First we want to display the values in the bottom halves of the registers.  We can use the UXTH instruction to cast an unsigned 16 bit value to an unsigned 32 bit value, and it will use the bottom 16 bits and ignore whatever is in the top 16 bits.  This gets us half of our values, and we display them.  Next, we need the top 16 bits, and we need them to be in the bottom 16 bits for printf() to interpret them correctly.  One of the ways ARM maintains good performance is by adding some optional operations to instructions that those operations are often used with.  In this case, we are using the bit shift operation.  If we shift the values in our registers 16 bits to the right, the top 16 bits will become the bottom 16 bits, and the bottom 16 bits will be dropped.  So, we use simple MOV instructions, but in transit, we are using a logical right shift to isolate the data we want and prepare it to be displayed.  We will discuss bit shifting more later.  The important part to understand here is that we are using it to isolate the data we want.

So, what about 8 bit values, where 4 are packed into a single register?  These are more difficult to extract.  We can easily extract the bottom 8 bits using the UXTB instruction to cast an unsigned byte to a 32 bit integer.  To get the second 8 bits, we would shift right 8 bits, to drop the first value, and then cast to 32 bits to isolate the value we want.  The third could be isolated by shifting 16 bits and casting.  The fourth could be isolated by shifting 24 bits.

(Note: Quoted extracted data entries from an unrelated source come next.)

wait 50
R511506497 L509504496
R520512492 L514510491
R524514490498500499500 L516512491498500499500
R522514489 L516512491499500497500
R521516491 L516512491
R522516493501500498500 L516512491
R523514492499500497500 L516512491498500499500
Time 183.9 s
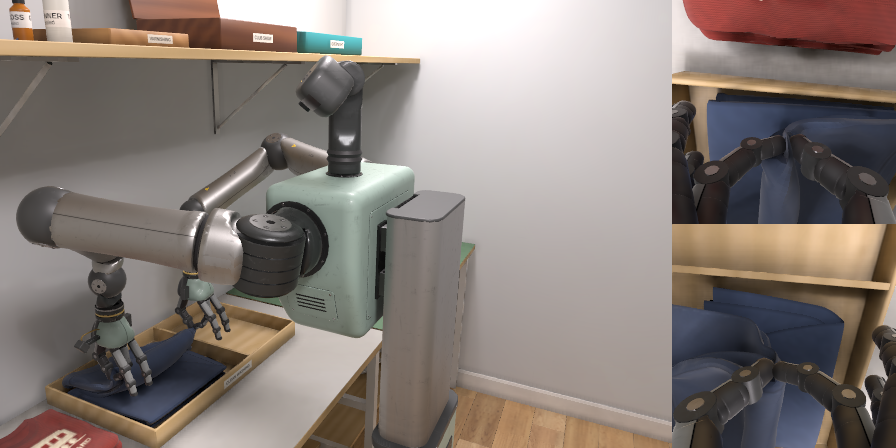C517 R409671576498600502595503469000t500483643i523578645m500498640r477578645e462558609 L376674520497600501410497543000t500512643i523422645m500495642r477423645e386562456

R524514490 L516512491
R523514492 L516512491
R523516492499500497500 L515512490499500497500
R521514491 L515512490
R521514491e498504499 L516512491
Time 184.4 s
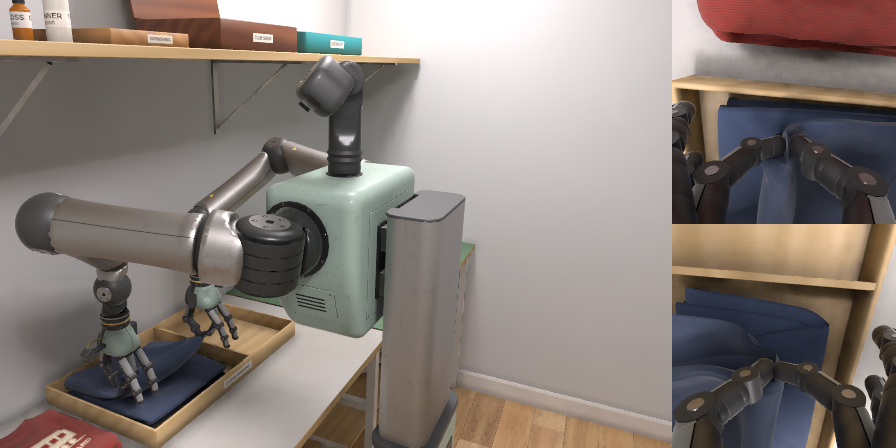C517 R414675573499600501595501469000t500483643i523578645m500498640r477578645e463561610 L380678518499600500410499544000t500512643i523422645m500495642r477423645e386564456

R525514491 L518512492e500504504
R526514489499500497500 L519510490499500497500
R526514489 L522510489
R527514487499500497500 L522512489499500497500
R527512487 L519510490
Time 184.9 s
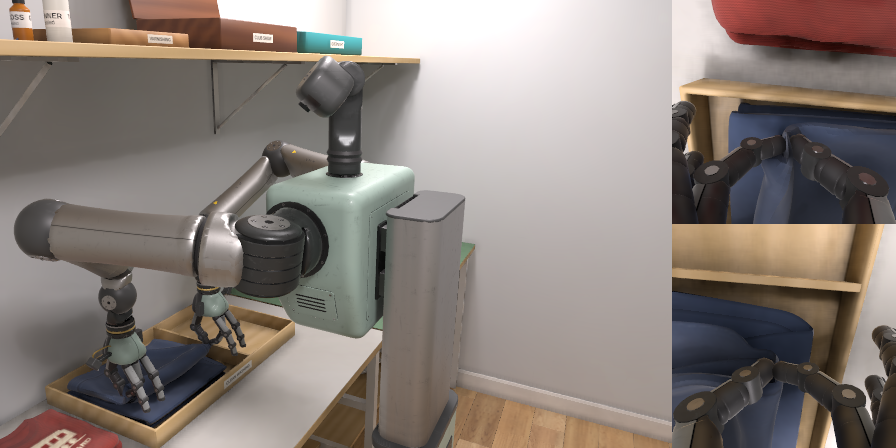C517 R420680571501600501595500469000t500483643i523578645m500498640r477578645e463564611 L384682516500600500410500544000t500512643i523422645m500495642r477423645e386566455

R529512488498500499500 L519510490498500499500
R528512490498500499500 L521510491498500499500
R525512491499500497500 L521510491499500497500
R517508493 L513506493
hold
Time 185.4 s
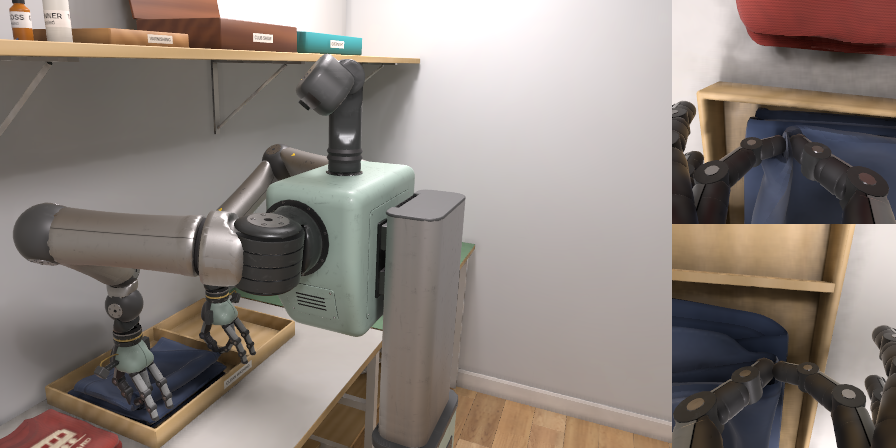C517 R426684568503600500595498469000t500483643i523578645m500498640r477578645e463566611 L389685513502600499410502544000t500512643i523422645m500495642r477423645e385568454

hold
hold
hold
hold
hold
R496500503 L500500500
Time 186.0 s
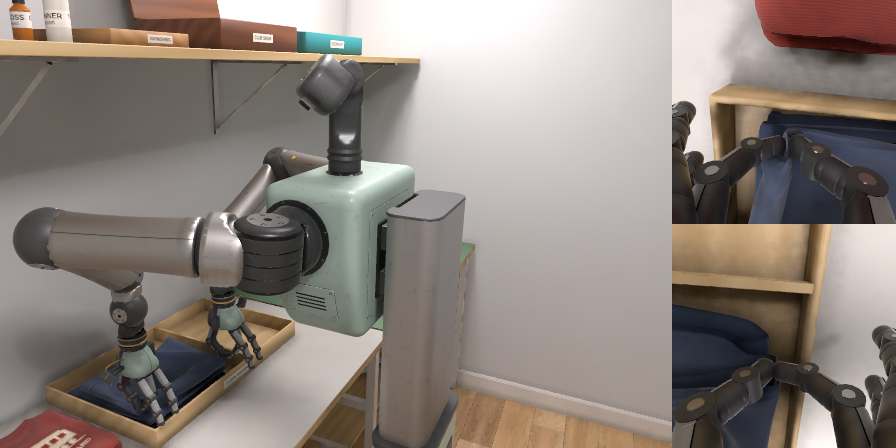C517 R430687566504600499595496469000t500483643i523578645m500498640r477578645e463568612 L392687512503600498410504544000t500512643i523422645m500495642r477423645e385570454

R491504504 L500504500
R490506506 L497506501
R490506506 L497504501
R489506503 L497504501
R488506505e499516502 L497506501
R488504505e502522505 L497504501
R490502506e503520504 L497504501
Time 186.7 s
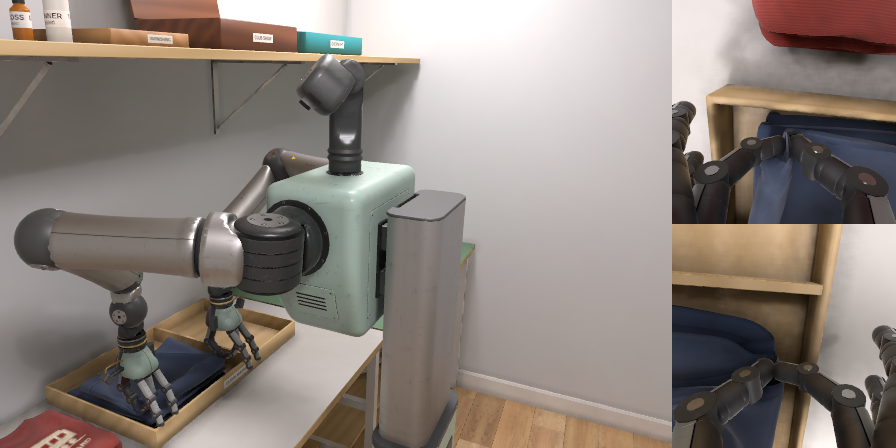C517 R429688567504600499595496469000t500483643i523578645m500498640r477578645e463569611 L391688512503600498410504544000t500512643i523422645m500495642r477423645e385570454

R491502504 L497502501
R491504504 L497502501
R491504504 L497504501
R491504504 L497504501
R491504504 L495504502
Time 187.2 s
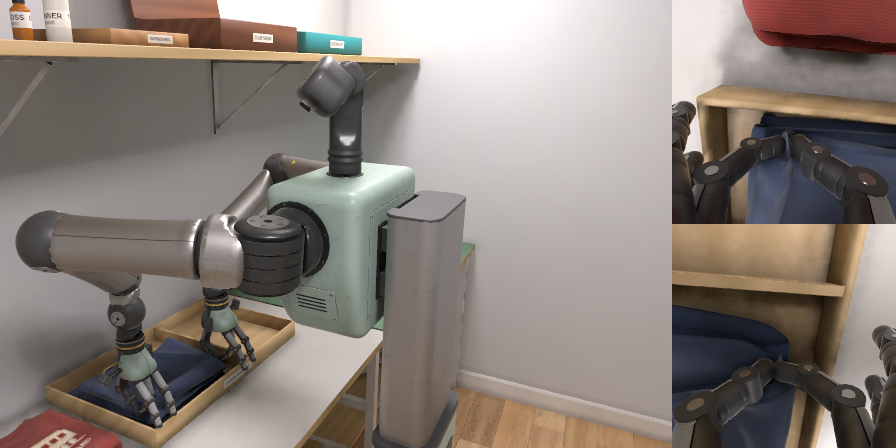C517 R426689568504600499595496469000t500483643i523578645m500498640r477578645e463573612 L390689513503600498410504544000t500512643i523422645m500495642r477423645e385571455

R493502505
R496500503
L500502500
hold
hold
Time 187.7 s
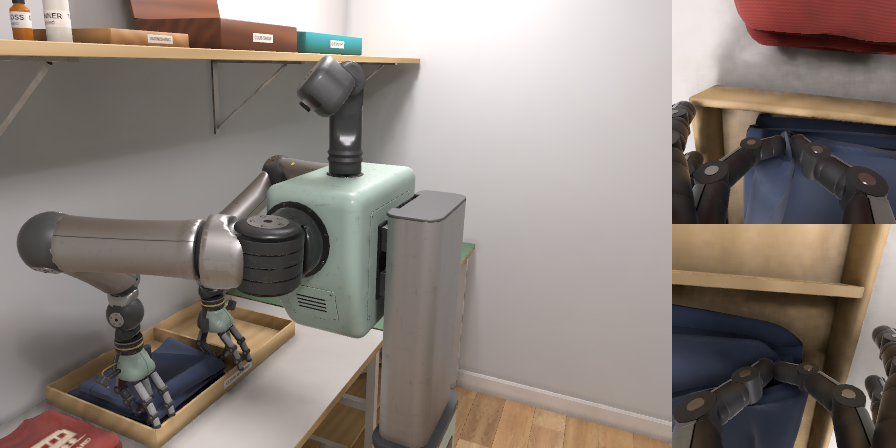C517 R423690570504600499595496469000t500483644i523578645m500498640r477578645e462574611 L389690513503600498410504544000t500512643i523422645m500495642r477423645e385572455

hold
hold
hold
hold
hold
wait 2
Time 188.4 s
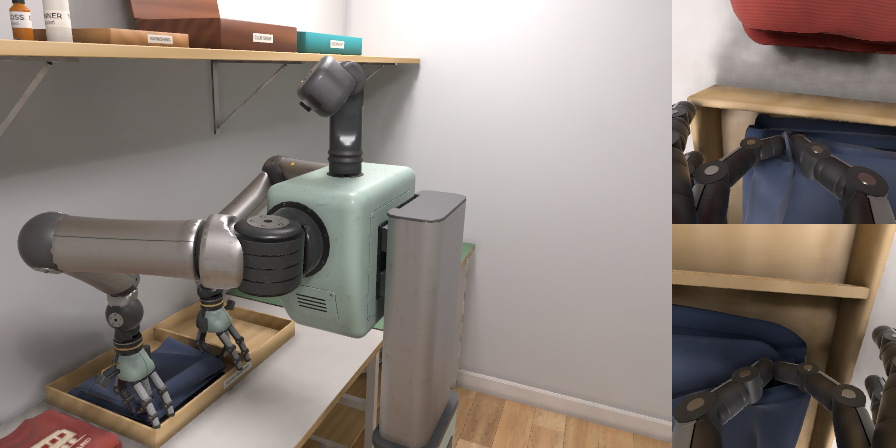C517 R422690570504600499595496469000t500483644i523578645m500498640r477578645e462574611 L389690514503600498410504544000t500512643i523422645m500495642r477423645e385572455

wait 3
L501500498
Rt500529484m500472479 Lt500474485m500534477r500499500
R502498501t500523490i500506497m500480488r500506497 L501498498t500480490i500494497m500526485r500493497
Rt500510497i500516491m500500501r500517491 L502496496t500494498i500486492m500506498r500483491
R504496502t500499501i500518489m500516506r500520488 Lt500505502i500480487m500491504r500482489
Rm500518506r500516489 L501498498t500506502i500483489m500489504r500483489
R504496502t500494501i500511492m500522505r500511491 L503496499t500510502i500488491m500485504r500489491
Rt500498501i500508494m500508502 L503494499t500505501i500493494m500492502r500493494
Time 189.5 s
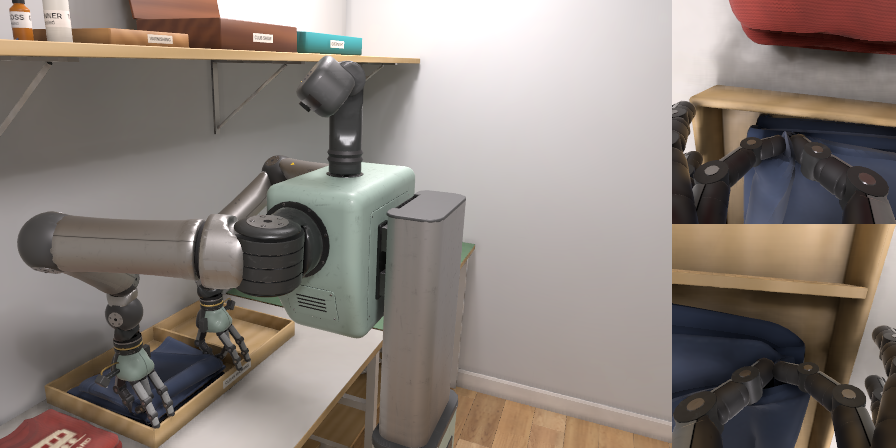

For signed values things have to work slightly differently.  First, we have to use the signed extend to cast to signed 32 bit values (the SXTH and SXTB instructions), and second, we would have to cast all of the values, instead of all except the last one.  This is true for 16 and 8 bit values.  Of course, in real applications we rarely ever need to display the values created.  Instead we store them in memory and eventually write them to files or send them to devices like the sound card or video card.  In these cases, we never have to worry about this, because writing them to memory is no different from writing regular 32 bit values to memory.

The last thing to discuss is multiplication and division.  ARM does not provide parallel instructions for these operations, nor does it provide instructions explicitly for 16 or 8 bit multiplication or division.  For unsigned multiplication, we can just treat them like 32 bit values, and then just take the lower 16 or 8 bits when  we are done.  This will just work out.  Any part of the result over the size of your type can be ignored, as an instruction specifically for that size would just discard the overflow.  For integer division, it is impossible to get a result larger than either operand, so overflow can never happen.  For signed values, things are more complicated.  The easiest way to deal with this is to sign extend (cast) the values to 32 bit numbers, do the math, and then cast back.  To cast signed values down, first the sign bit must be checked, then the bit that would be the top of the desired data type must be set to the value of the sign bit.  From there, everything above the size of the desired type can be discarded.  If you forget to move the sign bit down, your values will not overflow correctly, and you could end up with some really strange behaviors.

Because small data types can be difficult to work with, some programmers advocate never using data types smaller than the word size of the platform unless absolutely necessary.  Depending on the application, it is possible that using smaller data types will reduce CPU efficiency of a program significantly.  On the other side though, often memory is a bigger bottleneck than CPU efficiency, and in these cases, using smaller data types may be necessary for acceptable performance.  And of course, in applications where small data type operations can be parallelized, CPU efficiency can be dramatically improved by using them.  This is ultimately a judgement call that must be made when designing a program and writing the code.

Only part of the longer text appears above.